Obviously no one takes anything the conspiracy theorists say seriously, because someone who works in a tomato sauce factory (a reliable one) said that they were all talking crap.
Chinese linguistic expert's opinion
If you examine the ancient Chinese writings of which we believe "A wizard did it" first originated from, you realise something. It isn't "A wizard did it." Rather, you must read it backwards because Chinese people are stupid. Evidence of their stupidity? They are building new coal power plants everyday. That's stupid. Have they not heard of global warming? What are they, Republican? Plus, they can't drive.
Anyway, if you read the ancient Chinese their idiotic way, then you realise something: It actually says, "It did a wizard." This is an amazing discovery, as it forever changes the way we interpret this phrase. We now know "It" is possibly having sex with or raping a wizard. Now, why does this matter? Because it means whatever "It" is, "It's" more powerful and forceful than a wizard. This threat could still be out there roaming the hillside. We must do something to stop "It"!
I went on a little cycling trip and before you know it I end up on something called "Mystic Path". Coincidence? No way! It's fucking magic! A wizard did it!

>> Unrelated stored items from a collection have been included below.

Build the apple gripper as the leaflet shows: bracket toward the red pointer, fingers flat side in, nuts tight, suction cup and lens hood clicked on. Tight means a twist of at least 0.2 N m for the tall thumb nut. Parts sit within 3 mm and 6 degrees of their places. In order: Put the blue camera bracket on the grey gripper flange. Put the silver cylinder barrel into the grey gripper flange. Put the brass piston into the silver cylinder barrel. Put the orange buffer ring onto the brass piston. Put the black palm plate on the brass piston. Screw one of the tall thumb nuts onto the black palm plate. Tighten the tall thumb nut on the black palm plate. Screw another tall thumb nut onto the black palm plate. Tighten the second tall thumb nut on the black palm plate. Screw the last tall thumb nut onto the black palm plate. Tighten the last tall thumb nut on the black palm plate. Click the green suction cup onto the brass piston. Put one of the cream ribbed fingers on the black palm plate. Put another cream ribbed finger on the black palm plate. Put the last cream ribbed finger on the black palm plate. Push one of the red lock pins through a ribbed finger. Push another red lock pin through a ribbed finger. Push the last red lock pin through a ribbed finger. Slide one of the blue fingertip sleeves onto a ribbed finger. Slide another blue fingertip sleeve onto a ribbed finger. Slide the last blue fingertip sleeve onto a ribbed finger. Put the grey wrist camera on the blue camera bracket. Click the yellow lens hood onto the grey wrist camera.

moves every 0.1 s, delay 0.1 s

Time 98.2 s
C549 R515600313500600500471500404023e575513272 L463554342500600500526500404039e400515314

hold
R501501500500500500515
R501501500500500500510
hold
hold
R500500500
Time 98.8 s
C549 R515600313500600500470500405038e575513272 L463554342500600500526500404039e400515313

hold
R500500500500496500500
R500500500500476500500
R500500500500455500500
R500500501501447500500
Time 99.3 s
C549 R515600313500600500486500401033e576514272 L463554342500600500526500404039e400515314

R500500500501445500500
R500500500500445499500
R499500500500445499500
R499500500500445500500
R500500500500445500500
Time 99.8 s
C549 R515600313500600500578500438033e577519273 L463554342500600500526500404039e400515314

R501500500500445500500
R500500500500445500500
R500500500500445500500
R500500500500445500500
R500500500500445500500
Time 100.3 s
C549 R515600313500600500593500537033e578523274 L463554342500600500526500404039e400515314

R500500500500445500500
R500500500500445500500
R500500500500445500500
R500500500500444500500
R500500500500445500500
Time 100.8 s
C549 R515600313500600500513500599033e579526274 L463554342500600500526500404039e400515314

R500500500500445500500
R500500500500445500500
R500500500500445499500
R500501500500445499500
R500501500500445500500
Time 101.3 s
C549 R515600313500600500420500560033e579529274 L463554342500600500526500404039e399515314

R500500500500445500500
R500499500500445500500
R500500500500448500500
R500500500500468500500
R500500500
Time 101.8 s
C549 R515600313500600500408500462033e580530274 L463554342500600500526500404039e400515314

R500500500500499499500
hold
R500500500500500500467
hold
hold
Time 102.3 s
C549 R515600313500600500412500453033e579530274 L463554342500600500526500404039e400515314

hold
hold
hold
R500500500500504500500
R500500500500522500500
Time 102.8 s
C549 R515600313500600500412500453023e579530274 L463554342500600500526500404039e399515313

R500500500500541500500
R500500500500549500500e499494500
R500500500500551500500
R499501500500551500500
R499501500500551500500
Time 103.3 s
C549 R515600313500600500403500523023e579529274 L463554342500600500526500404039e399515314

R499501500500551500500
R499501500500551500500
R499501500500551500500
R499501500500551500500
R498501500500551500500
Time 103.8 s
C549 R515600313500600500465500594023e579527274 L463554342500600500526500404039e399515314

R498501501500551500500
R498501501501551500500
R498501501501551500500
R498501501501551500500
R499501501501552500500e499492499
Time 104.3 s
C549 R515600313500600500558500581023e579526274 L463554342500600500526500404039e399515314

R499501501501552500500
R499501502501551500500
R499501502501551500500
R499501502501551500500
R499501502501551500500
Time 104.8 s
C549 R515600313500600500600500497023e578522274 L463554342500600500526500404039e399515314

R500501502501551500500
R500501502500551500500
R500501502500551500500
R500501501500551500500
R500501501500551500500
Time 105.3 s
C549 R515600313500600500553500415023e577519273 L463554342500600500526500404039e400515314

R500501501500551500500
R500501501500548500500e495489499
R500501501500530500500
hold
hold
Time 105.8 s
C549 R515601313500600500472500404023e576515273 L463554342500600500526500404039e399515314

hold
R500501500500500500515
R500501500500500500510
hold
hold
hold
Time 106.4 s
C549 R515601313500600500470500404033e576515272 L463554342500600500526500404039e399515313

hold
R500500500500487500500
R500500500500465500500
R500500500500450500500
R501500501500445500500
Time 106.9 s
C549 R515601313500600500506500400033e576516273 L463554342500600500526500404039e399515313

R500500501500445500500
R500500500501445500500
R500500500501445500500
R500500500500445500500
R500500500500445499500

I wanted to take a little break, so I stopped at a bench under a tree and sat down and took a little something to eat. It was delicious! Magic, I tell you!
So there I was. Just minding my own business. And suddenly this stupid bird in a tree starts dropping shit like hell! It was all over my clothes! It was a wizard! Some nasty wizard made that bird shit! It's the only logical explanation!
So I got a clean T-shirt out of my backpack... Wait, how did I suddenly get a backpack with a clean T-shirt? AAAAAAAAA! A wizard did it! I'm sure of it!
And I got back on my bicycle and went back home. I turned on my computer, and what do I see? Somebody created a retrospective for A wizard did it! That's fucking magical!
I thought I might just as well try looking for some good images to fit with this retrospective, so I type in a few words and wouldn't you know it? Magnificent images that fit right into the article! A wizard did this! It's the only way!